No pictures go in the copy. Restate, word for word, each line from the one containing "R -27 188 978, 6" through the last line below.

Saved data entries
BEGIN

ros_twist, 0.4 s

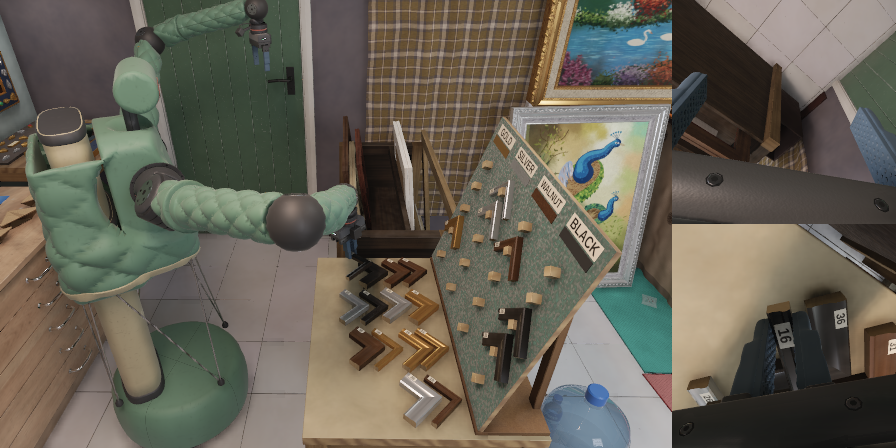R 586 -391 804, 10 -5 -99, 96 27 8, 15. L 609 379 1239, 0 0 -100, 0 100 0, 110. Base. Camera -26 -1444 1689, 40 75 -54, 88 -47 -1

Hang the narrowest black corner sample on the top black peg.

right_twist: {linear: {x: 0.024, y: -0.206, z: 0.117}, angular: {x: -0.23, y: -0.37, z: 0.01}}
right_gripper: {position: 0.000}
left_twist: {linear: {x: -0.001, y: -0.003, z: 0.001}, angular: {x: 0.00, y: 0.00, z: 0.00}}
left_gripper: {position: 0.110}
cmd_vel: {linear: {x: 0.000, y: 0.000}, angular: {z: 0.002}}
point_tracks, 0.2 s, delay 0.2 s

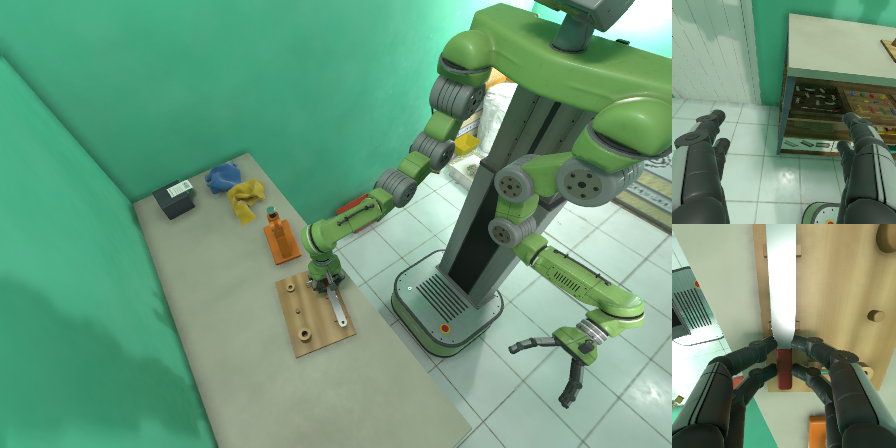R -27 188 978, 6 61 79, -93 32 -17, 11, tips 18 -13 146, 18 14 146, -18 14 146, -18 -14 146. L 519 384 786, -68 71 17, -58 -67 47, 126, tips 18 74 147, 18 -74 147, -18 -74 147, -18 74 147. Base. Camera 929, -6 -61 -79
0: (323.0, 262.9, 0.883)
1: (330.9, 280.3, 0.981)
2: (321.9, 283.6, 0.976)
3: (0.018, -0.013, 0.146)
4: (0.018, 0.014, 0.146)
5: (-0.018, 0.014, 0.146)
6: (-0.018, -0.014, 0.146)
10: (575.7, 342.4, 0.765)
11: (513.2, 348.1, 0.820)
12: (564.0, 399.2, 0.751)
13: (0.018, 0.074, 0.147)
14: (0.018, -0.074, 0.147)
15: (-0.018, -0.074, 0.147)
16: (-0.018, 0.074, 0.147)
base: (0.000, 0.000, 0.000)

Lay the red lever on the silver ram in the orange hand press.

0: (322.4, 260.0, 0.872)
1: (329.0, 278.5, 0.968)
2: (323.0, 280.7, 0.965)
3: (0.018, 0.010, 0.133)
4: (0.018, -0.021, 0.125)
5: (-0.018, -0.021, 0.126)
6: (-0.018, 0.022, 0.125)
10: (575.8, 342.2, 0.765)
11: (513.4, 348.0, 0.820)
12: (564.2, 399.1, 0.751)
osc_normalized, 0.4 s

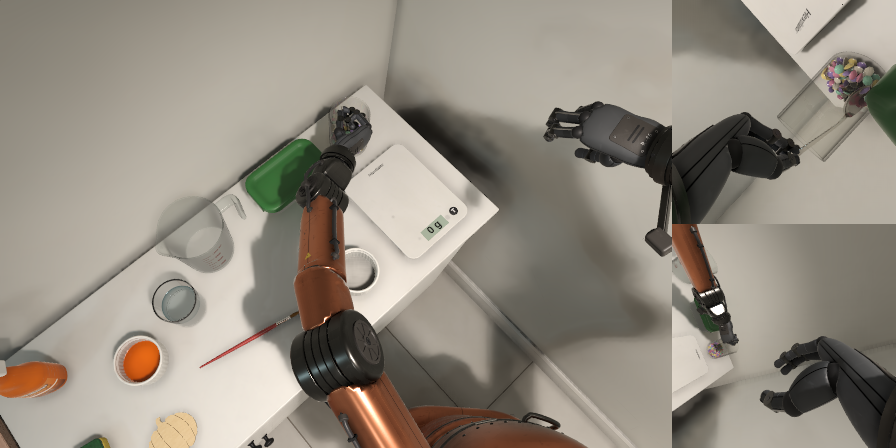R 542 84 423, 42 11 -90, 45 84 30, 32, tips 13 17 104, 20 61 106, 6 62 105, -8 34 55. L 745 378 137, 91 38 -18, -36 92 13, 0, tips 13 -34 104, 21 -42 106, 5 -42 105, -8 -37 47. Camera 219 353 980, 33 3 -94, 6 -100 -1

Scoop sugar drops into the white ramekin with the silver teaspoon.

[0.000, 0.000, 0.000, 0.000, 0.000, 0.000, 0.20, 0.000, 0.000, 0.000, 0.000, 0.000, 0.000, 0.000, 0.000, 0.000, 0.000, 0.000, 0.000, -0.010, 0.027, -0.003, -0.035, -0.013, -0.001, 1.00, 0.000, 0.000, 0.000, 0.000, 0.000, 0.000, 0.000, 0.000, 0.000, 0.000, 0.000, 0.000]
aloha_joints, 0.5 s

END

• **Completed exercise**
R -27 188 978, 6 61 79, -93 32 -17, 11, tips 18 -13 146, 18 14 146, -18 14 146, -18 -14 146. L 519 384 786, -68 71 17, -58 -67 47, 126, tips 18 74 147, 18 -74 147, -18 -74 147, -18 74 147. Base. Camera 929, -6 -61 -79
0: (323.0, 262.9, 0.883)
1: (330.9, 280.3, 0.981)
2: (321.9, 283.6, 0.976)
3: (0.018, -0.013, 0.146)
4: (0.018, 0.014, 0.146)
5: (-0.018, 0.014, 0.146)
6: (-0.018, -0.014, 0.146)
10: (575.7, 342.4, 0.765)
11: (513.2, 348.1, 0.820)
12: (564.0, 399.2, 0.751)
13: (0.018, 0.074, 0.147)
14: (0.018, -0.074, 0.147)
15: (-0.018, -0.074, 0.147)
16: (-0.018, 0.074, 0.147)
base: (0.000, 0.000, 0.000)

Lay the red lever on the silver ram in the orange hand press.

0: (322.4, 260.0, 0.872)
1: (329.0, 278.5, 0.968)
2: (323.0, 280.7, 0.965)
3: (0.018, 0.010, 0.133)
4: (0.018, -0.021, 0.125)
5: (-0.018, -0.021, 0.126)
6: (-0.018, 0.022, 0.125)
10: (575.8, 342.2, 0.765)
11: (513.4, 348.0, 0.820)
12: (564.2, 399.1, 0.751)
osc_normalized, 0.4 s

R 542 84 423, 42 11 -90, 45 84 30, 32, tips 13 17 104, 20 61 106, 6 62 105, -8 34 55. L 745 378 137, 91 38 -18, -36 92 13, 0, tips 13 -34 104, 21 -42 106, 5 -42 105, -8 -37 47. Camera 219 353 980, 33 3 -94, 6 -100 -1

Scoop sugar drops into the white ramekin with the silver teaspoon.

[0.000, 0.000, 0.000, 0.000, 0.000, 0.000, 0.20, 0.000, 0.000, 0.000, 0.000, 0.000, 0.000, 0.000, 0.000, 0.000, 0.000, 0.000, 0.000, -0.010, 0.027, -0.003, -0.035, -0.013, -0.001, 1.00, 0.000, 0.000, 0.000, 0.000, 0.000, 0.000, 0.000, 0.000, 0.000, 0.000, 0.000, 0.000]
aloha_joints, 0.5 s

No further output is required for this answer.